"Ah, the actress," the psychic said. "Yes, I am an actress," I replied. "Oh, no," she corrected. "You're a writer. But you're an actress in your day-to-day life. Always performing. No one really knows who you are. Not yet, anyway."
Eight years ago, at the time of that reading, I didn't know I was autistic. I had no idea that the way I experienced life was different from the way others did. Nor was I aware that, in order to cope, I had become exceptionally skilled at playing the role of someone else – to the point that I had even fooled myself.
In recent years, studies have shown that autism manifests differently in women. But unfortunately, assessments are often based on indicators sourced solely from boys and men, so women are left undiagnosed or misdiagnosed and may spend a lot of time being labelled as anything but autistic.

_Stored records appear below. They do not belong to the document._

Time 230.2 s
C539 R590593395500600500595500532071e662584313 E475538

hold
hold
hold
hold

I've been called anxious, overly sensitive, manic, depressed, hormonal, introverted, extroverted, controlling, self-involved, "too cool" and "too much" and I've been diagnosed with eating and adjustment disorders.

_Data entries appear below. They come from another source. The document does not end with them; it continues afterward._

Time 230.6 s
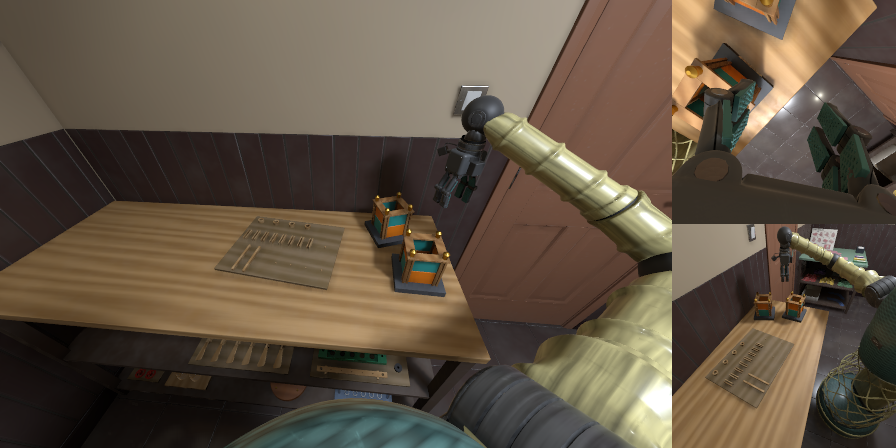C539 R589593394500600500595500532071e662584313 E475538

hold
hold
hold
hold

Women with autism are also more likely to go out of their way to pursue a connection with others, and to try to fit in. Much of my life has been spent wanting to fall into social situations with ease and adapt to different environments without difficulty. But even the most basic of interactions takes a huge amount of energy to navigate. Choices most people aren't even aware they are making are like World of Warcraft for me.
Because, I mean, when is the appropriate moment to say hello, goodbye, please, thank you, yes, no or maybe? If I take a deep breath, will I seem exasperated? Am I exasperated?
Are they smiling because they're pleased to see me, or am I being funny and I didn't realise? Would crossing my legs in this moment be weird? Am I speaking too loudly, or too much? Why are they leaning forward? If I lean back, will I seem arrogant?
If the room starts spinning, I'll focus on what's being said, because spoken words are very important to people. They're probably going to ask how my day's been, and telling them that it was orange smoke with rose petals in it and the tarot card I pulled was The Ace of Pentacles won't go down well, because I could be fired/put in an institution/laughed at/frowned upon/lectured/condescended/judged.
It takes a lot of preparation to meet with people one-on-one, and on the rare occasion that I commit to a dinner or to a party, we're looking at weeks of thought beforehand.
And, if things don't go as expected, the helplessness I feel is crippling. In public situations I can become so dizzy and distressed with sensory overload that I start hallucinating, or having visions. But, paradoxically, I don't give much away emotionally.
It's as if I wear a mask not of my choosing, and people see me as responsible and unaffected no matter what I do. But my experience of myself is quite the contrary. Feeling and sensing is all that ever seems to be happening.
As a result, the life I choose to live is by no means conventional. But I know for sure that it's no longer a live performance piece. It's real, and it's mine.
The life I choose to live is by no means conventional. But I know for sure that it's no longer a live performance piece.
Now I know that social interactions and expectations are a maze that I can become lost in, so I'm more mindful of how and when I enter into it. I love reading self-help books and studying what it means to be a human being because, if I didn't, I'm not sure how I'd survive as one.
In order to process feeling overwhelmed, I run or go to the gym each day. I work from home, and I live in the country. To guide my thoughts and actions I do tarot or oracle card readings throughout the week. To better understand people, I work out their numerology numbers and I restrain myself from asking everyone I come into contact with when their birthdays are. I interpret my dreams, I focus on one task at a time and I won't go 12 hours without a hot drink. I see a therapist regularly, I have baths frequently, I burn oils constantly, I love Reiki and I cry easily.
The woman with the white-blue eyes and dolphin stickers stuck to her windowpane was onto something when she spoke of my exceptional acting abilities, but the toll of the performance is great. It takes an enormous amount of energy to learn and use a language that I'm destined never to be fluent in.
Accepting the autistic girl and woman beneath the act once seemed like a luxury I couldn't afford. But, really, she's a necessity I can't live without.